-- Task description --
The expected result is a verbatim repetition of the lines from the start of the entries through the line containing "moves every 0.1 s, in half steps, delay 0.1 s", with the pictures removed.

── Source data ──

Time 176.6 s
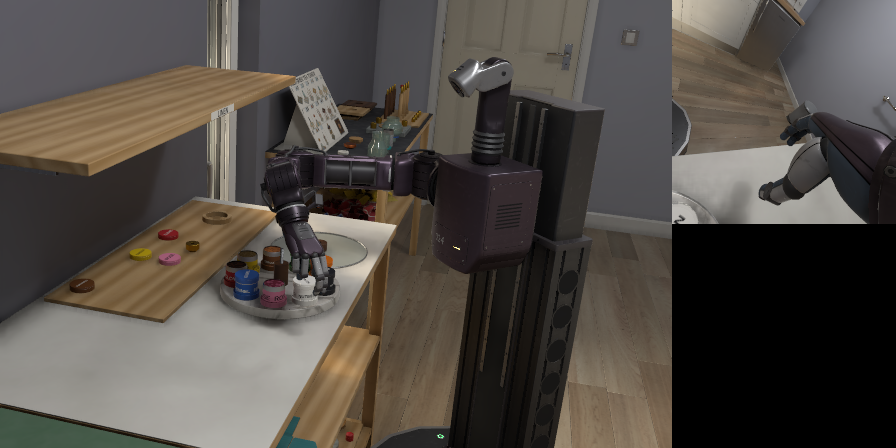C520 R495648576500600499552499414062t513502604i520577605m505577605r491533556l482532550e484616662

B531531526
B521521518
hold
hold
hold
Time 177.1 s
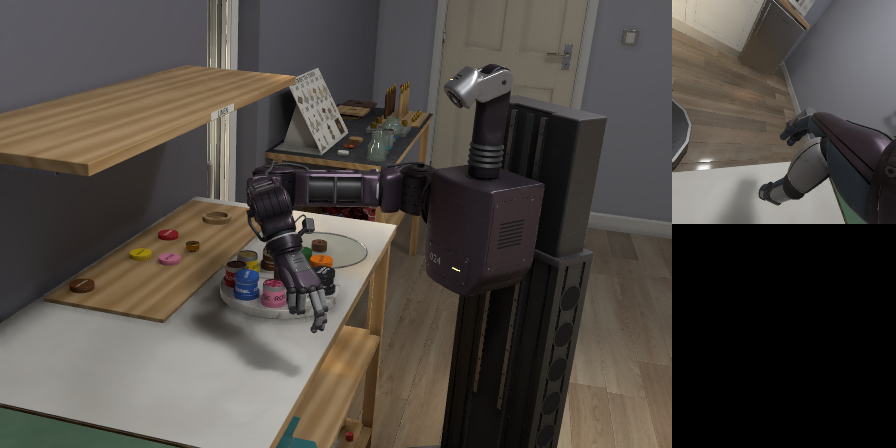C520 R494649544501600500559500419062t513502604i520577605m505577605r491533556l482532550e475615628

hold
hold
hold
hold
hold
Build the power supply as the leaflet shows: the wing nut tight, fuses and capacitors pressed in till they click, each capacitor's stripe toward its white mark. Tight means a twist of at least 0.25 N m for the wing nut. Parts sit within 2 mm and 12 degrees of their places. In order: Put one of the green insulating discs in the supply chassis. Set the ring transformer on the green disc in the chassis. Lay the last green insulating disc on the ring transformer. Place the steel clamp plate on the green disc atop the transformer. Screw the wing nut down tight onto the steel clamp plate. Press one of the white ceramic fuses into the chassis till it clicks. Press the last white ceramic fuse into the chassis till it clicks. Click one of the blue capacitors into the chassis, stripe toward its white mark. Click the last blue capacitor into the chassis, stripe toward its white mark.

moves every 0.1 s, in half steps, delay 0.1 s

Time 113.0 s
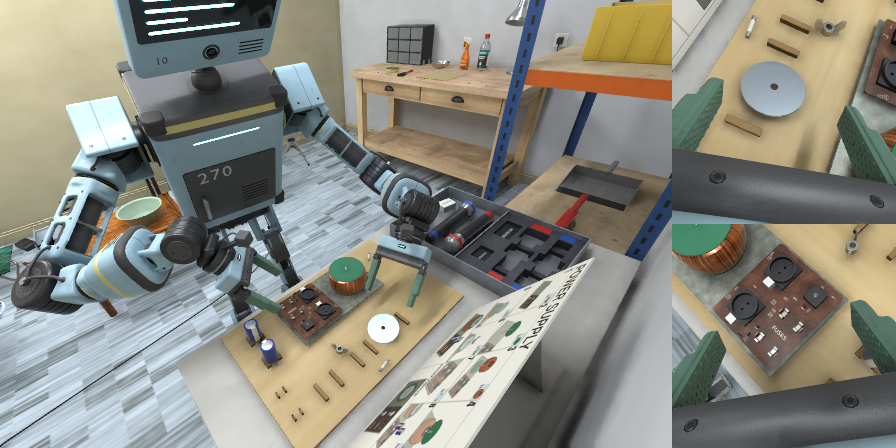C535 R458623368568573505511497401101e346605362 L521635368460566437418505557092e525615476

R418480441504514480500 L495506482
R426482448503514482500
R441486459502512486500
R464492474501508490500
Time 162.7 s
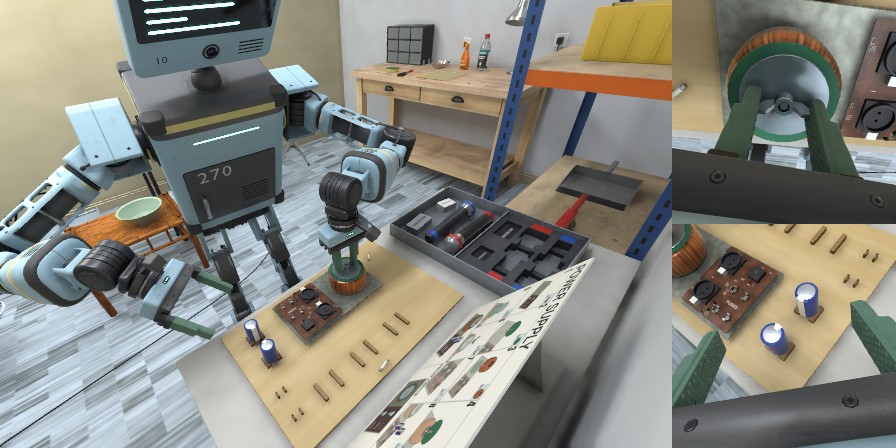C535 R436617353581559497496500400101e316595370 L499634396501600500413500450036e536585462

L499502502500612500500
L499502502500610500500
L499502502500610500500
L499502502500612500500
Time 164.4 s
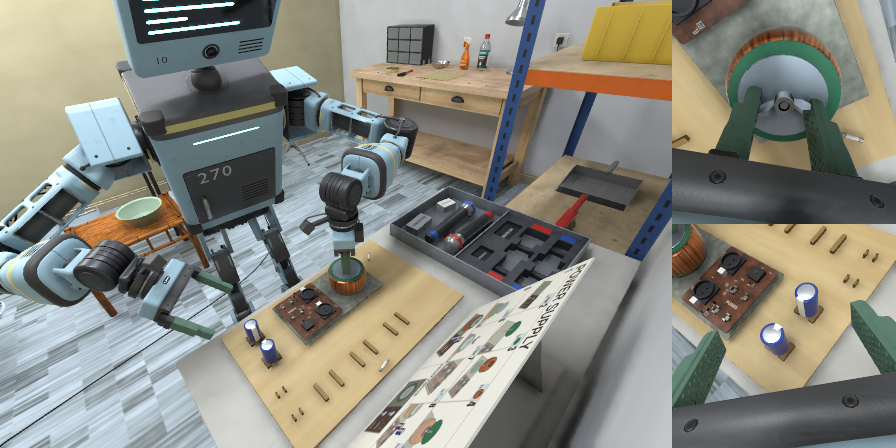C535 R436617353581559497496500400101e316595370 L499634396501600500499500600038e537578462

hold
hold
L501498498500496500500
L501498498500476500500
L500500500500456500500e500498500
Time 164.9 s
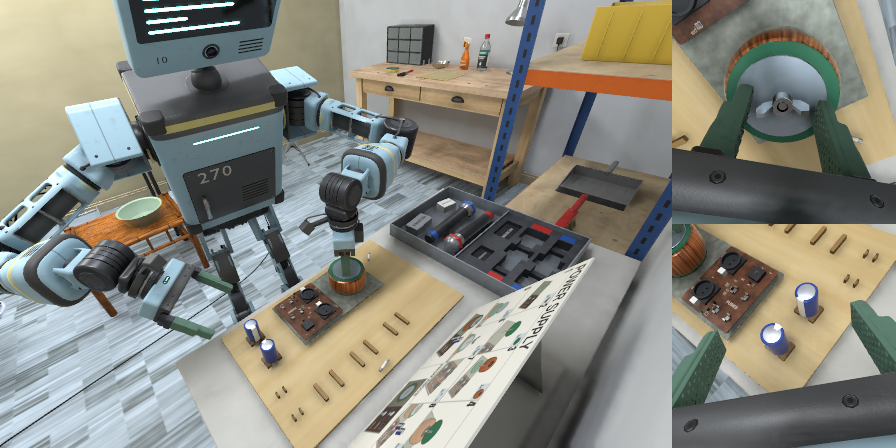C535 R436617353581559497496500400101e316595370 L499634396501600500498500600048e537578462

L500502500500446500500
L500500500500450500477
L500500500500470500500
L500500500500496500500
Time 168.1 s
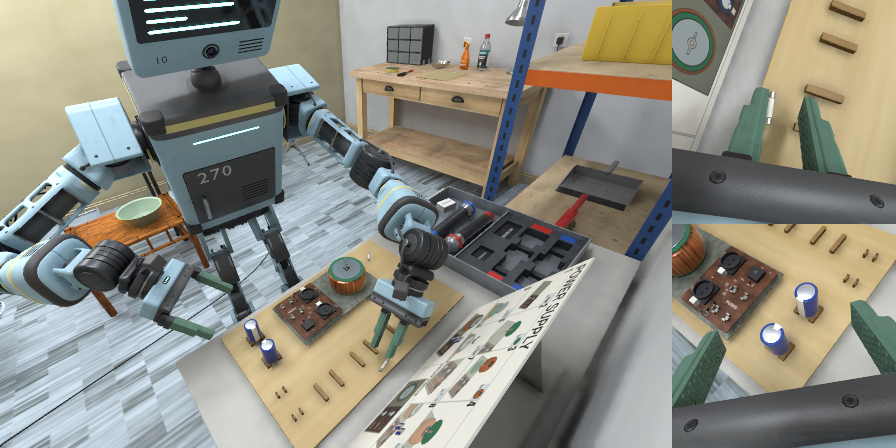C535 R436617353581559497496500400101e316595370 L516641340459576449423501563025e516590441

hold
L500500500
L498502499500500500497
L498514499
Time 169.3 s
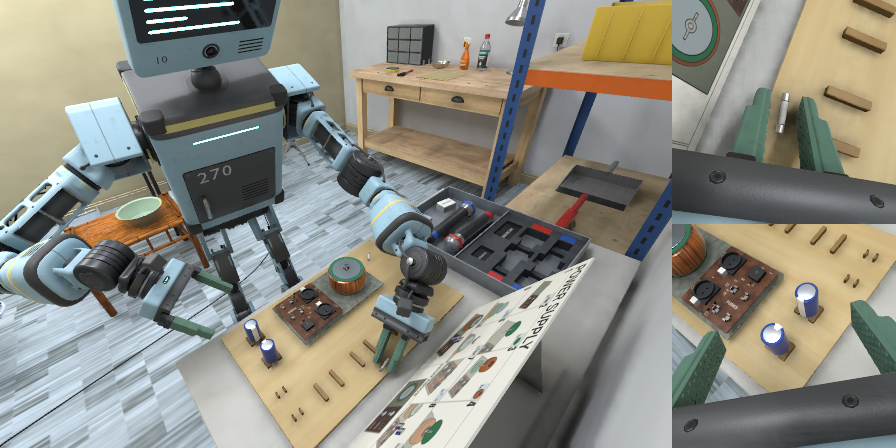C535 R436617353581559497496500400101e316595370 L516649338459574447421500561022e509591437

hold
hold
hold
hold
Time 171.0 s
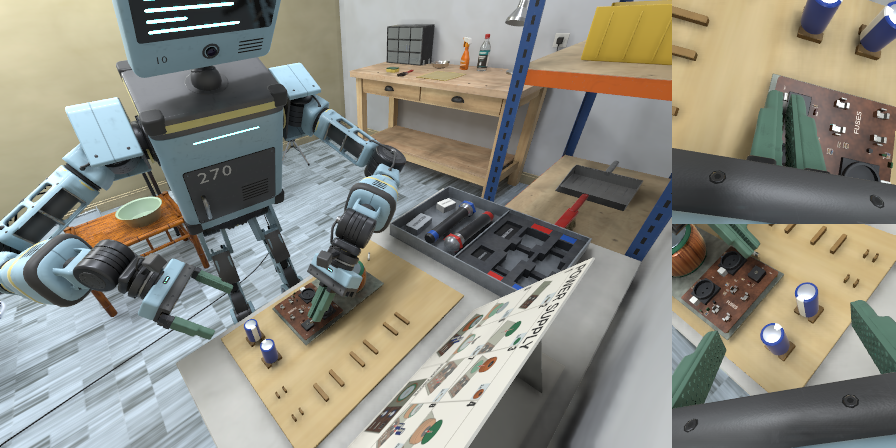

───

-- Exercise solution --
Time 176.6 s
C520 R495648576500600499552499414062t513502604i520577605m505577605r491533556l482532550e484616662

B531531526
B521521518
hold
hold
hold
Time 177.1 s
C520 R494649544501600500559500419062t513502604i520577605m505577605r491533556l482532550e475615628

hold
hold
hold
hold
hold
Build the power supply as the leaflet shows: the wing nut tight, fuses and capacitors pressed in till they click, each capacitor's stripe toward its white mark. Tight means a twist of at least 0.25 N m for the wing nut. Parts sit within 2 mm and 12 degrees of their places. In order: Put one of the green insulating discs in the supply chassis. Set the ring transformer on the green disc in the chassis. Lay the last green insulating disc on the ring transformer. Place the steel clamp plate on the green disc atop the transformer. Screw the wing nut down tight onto the steel clamp plate. Press one of the white ceramic fuses into the chassis till it clicks. Press the last white ceramic fuse into the chassis till it clicks. Click one of the blue capacitors into the chassis, stripe toward its white mark. Click the last blue capacitor into the chassis, stripe toward its white mark.

moves every 0.1 s, in half steps, delay 0.1 s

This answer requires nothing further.